In May 2021, Donald Metzler, a researcher at Google, published the paper Rethinking Search: Making Experts out of Dilettantes. In his research, he presents the need to change how search engines answer queries, especially long-form questions, by collapsing the time-tested index-retrieve-rank part of Google’s algorithm into a unified model.


So what do that spell for SEO, Google’s ranking factor, and other things? Here are the changes that you need to watch out for: 

Understand Information In Different Formats

For one, MUM is capable of reading, analysing, and understanding all forms of content available on the internet. What this means for your SEO strategy is that it is no longer just textual content like articles and blogs but also images, video, and audio content. 

Search Results Will Be Richer With Multi-Modal Content

This leads to two: Articles are not the only things that will pop up on the first page for SERP. Google will analyse images, videos, podcasts, and other content to only share the relevant information that effectively answers a query.

This presents a great opportunity for your SEO and, generally, your marketing campaign as well. You do not need to heavily rely on the text-based content you publish on your website to get first-page results. Other forms of content you produce, even on other platforms, will also come into play.

Google May Look Beyond Keywords

Google’s MUM as a search ranking factor will have a big effect on our use of keywords.
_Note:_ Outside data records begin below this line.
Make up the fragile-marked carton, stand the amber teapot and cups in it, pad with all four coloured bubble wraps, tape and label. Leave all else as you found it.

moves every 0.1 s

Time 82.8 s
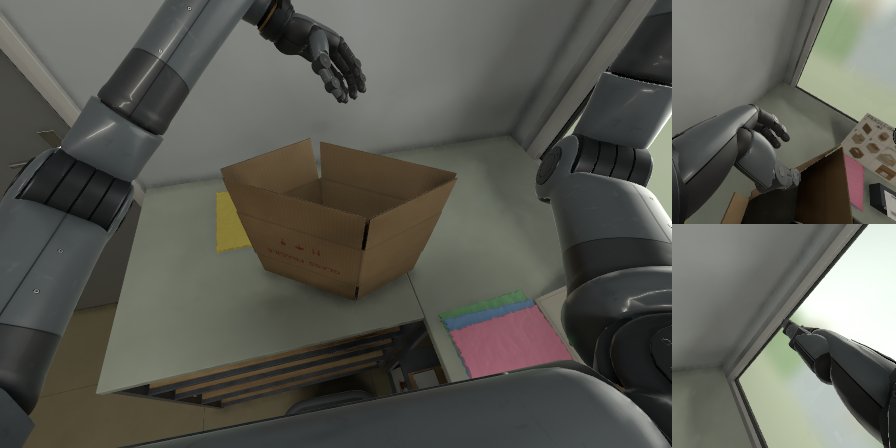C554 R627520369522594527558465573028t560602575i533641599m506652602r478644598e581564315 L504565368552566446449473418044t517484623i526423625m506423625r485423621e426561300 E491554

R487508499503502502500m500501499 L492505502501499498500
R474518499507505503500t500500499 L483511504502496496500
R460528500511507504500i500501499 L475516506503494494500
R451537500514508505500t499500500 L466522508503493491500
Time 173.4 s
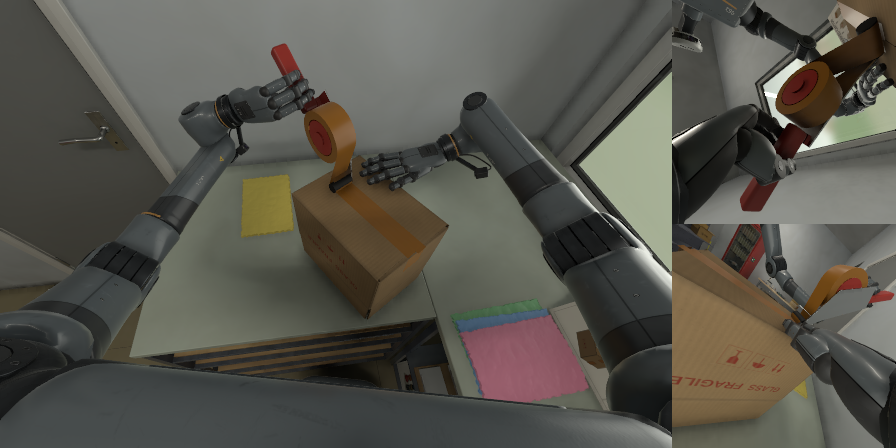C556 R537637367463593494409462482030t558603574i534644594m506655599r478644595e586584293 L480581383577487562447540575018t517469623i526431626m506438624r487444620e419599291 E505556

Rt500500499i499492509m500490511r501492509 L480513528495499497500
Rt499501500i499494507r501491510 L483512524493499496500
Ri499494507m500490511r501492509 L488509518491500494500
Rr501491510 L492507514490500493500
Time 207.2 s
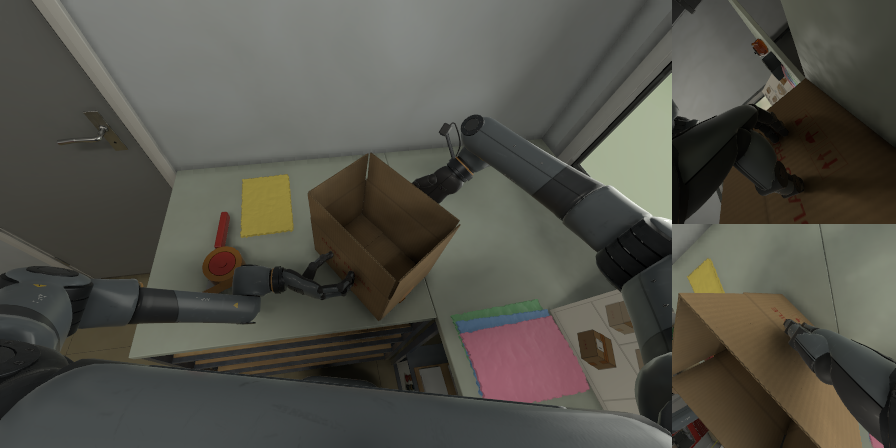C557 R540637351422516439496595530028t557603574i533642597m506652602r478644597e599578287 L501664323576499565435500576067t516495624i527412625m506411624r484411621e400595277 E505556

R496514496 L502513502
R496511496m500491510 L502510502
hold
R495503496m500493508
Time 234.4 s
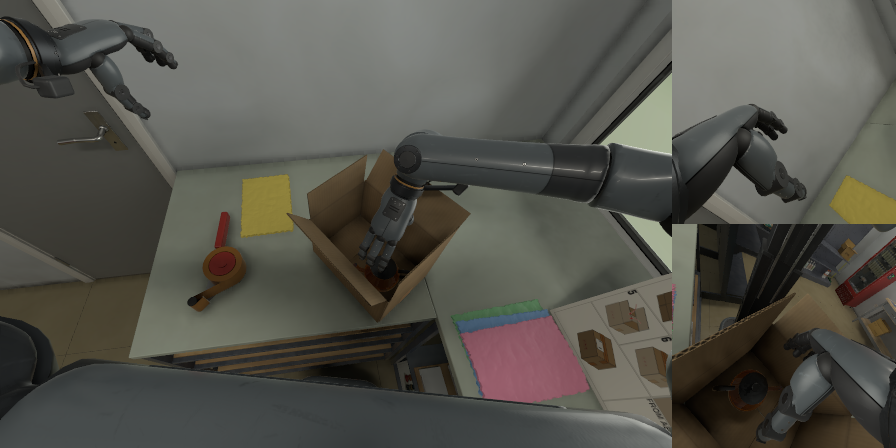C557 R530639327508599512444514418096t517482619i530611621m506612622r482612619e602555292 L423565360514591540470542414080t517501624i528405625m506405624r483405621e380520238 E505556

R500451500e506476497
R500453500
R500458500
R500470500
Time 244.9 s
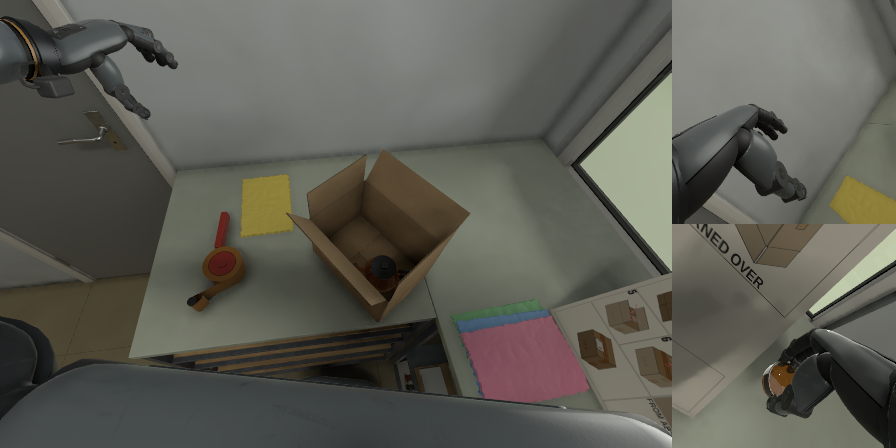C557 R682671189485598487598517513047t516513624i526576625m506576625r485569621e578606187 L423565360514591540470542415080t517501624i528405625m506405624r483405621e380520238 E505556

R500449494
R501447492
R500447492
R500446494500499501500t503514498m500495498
This means it is not as important anymore and will only play a small role in your SEO strategy.

MUM is a lot better at comprehending search intent and queries compared to its predecessor. As a result, it will not heavily rely on keywords. It is capable of analysing and understanding the contents available on the internet and retrieving only the relevant information that will answer the question. 
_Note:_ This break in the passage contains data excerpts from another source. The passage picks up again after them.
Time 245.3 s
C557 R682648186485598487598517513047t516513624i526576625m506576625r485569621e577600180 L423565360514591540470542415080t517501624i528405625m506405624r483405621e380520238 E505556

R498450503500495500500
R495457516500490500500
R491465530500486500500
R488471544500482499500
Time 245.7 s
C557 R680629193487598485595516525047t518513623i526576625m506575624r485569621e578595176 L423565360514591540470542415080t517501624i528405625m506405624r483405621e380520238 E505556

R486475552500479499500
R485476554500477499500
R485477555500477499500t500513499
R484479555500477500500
For your SEO strategy, this might not have a big impact. It is likely you will still use keywords. However, the main focus will be more on producing high-quality content that directly and effectively answers queries. That said, renewed efforts in producing content to answer long-form questions should be worth considering.
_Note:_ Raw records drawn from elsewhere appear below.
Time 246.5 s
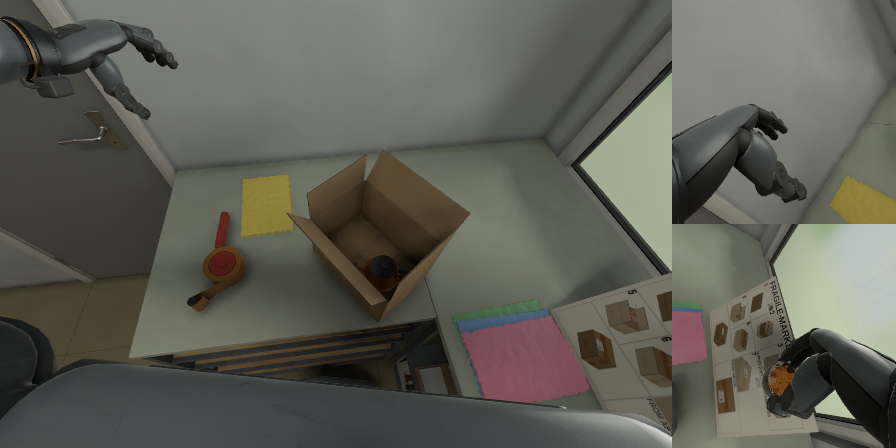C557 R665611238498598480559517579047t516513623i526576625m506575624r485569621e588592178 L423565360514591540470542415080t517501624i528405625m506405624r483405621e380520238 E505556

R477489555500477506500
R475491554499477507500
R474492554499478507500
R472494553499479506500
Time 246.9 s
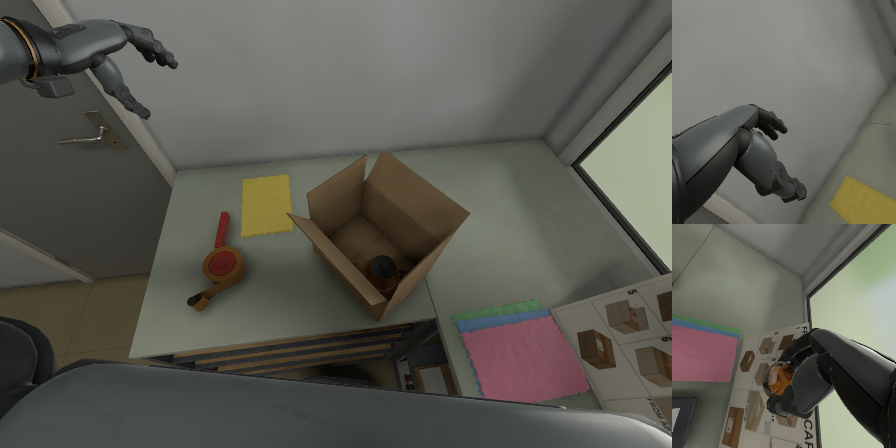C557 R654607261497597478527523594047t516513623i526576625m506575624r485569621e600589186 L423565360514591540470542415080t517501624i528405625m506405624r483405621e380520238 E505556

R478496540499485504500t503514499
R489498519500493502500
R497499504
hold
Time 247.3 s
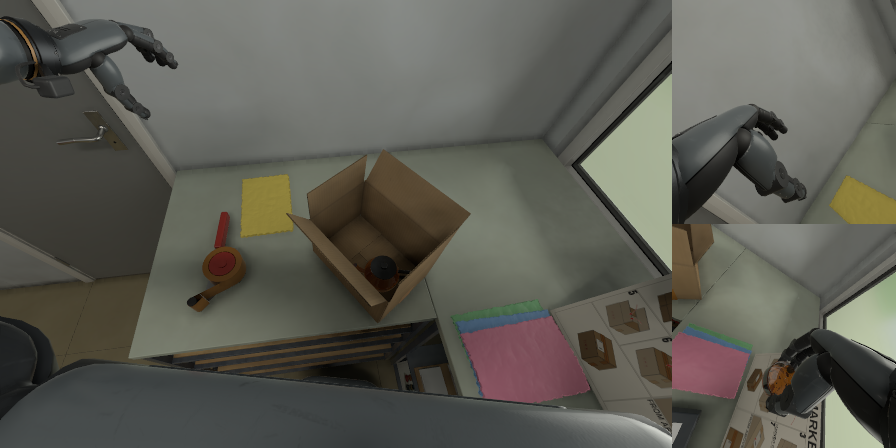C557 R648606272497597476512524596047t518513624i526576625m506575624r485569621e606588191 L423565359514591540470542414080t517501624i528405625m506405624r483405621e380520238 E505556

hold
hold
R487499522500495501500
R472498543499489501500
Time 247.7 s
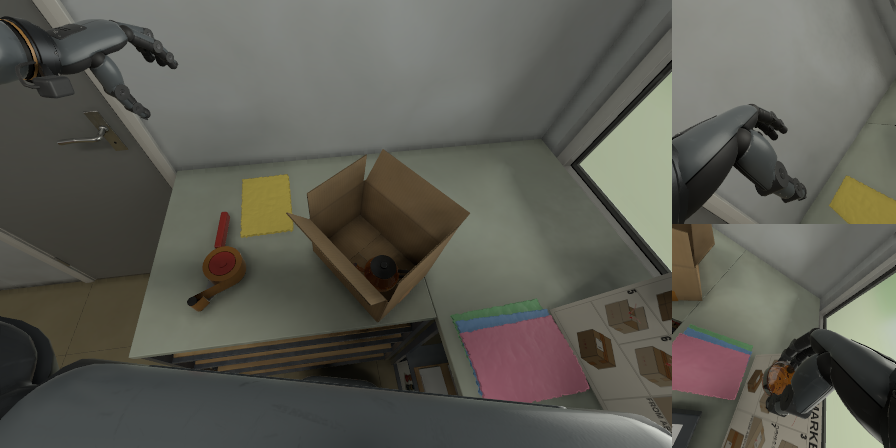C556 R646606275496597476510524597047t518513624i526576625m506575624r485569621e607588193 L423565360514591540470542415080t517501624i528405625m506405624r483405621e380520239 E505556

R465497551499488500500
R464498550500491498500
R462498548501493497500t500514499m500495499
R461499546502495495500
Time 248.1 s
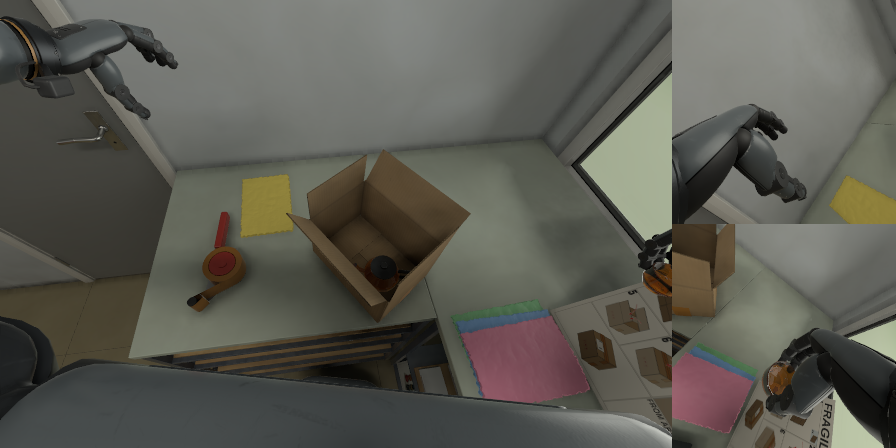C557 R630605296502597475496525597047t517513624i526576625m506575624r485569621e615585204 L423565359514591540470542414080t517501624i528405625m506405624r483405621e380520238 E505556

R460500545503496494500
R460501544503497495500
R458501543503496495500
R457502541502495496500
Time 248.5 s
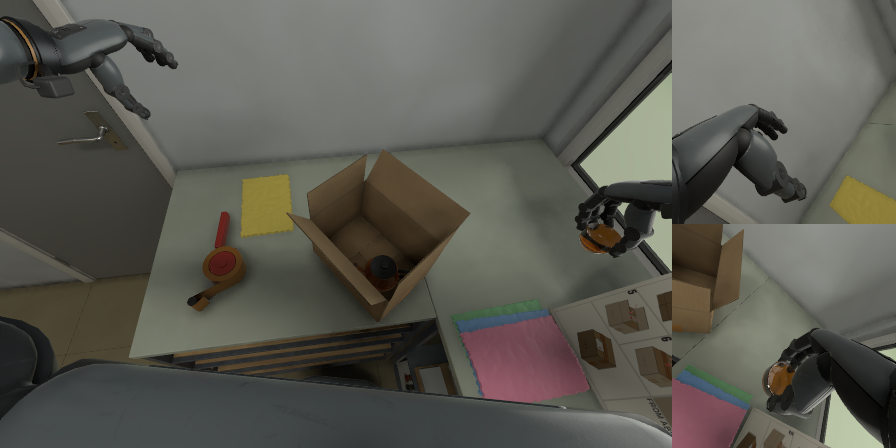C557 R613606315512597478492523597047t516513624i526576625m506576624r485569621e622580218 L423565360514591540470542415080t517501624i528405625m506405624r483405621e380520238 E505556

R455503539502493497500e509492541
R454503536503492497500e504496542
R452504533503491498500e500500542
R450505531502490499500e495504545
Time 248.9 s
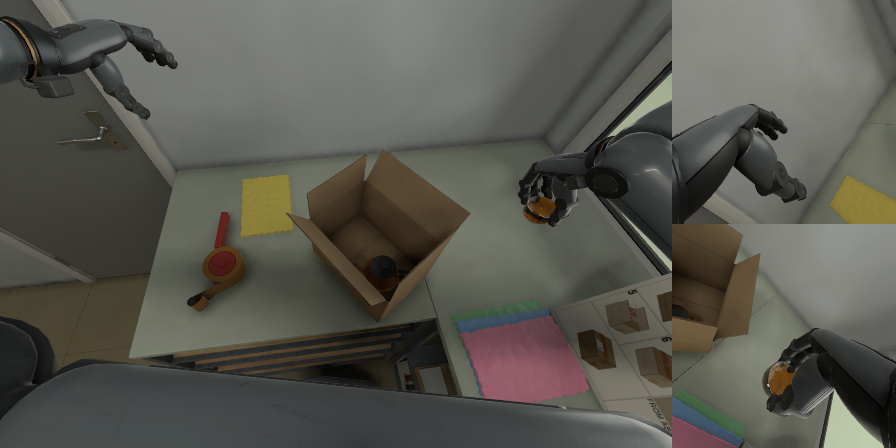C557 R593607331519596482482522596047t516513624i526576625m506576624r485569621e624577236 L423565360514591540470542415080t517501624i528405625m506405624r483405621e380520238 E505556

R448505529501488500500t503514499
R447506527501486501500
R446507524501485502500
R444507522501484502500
Produce Predictive Answers

Google will get better at understanding web users’ intent. It means that web users will need less time to ask a series of queries, and the answers they get will be more insightful, showing a tailor-made results page of both the direct response and only the most helpful content.

On one hand, it will be vastly convenient for web users. However, on the other hand, rich results might potentially impact your SEO strategy and your website’s click-through rate. That said, SERP features like featured snippets and the “People Also Ask” portion will prove helpful in this regard.

Integrate Various Sources Into One

Basically, MUM will integrate multiple answers from various sources into one insightful prose. This will be helpful for long-form queries since the result will have the relevant points in a summarised form.

Bridge Language Barriers

Another thing you need to look forward to is that Google’s new algorithm is multilingual. In fact, MUM can understand and interpret 75 languages. This bridges the biggest dilemma for non-English speaking web users and for foreign brands’ SEO content that is not adapted for multilingualism.

Content Can Reach A Much Wider Audience

All in all, the content you produce and publish will have a broader reach for web users around the world. This is because content that was not available before can be translated and will be made available in insightful rich search results.

Adapt Your SEO Campaign To Change

MUM as a ranking factor will impact SEO and SERP.  

That said, it does not mean you have to completely change your SEO strategy—but you will need to update it. In fact, the new algorithm just underlines the importance of the quality of the content you produce such as text, images, video, and audio content. This is the best way to ensure your website is still visible to web users. 

Another thing to look into is to make sure your website is SEO optimised. This includes looking into the schema of your web pages, particularly the products and service pages, and blog pages. You should also check the technical aspects of SEO to maintain the performance of your website.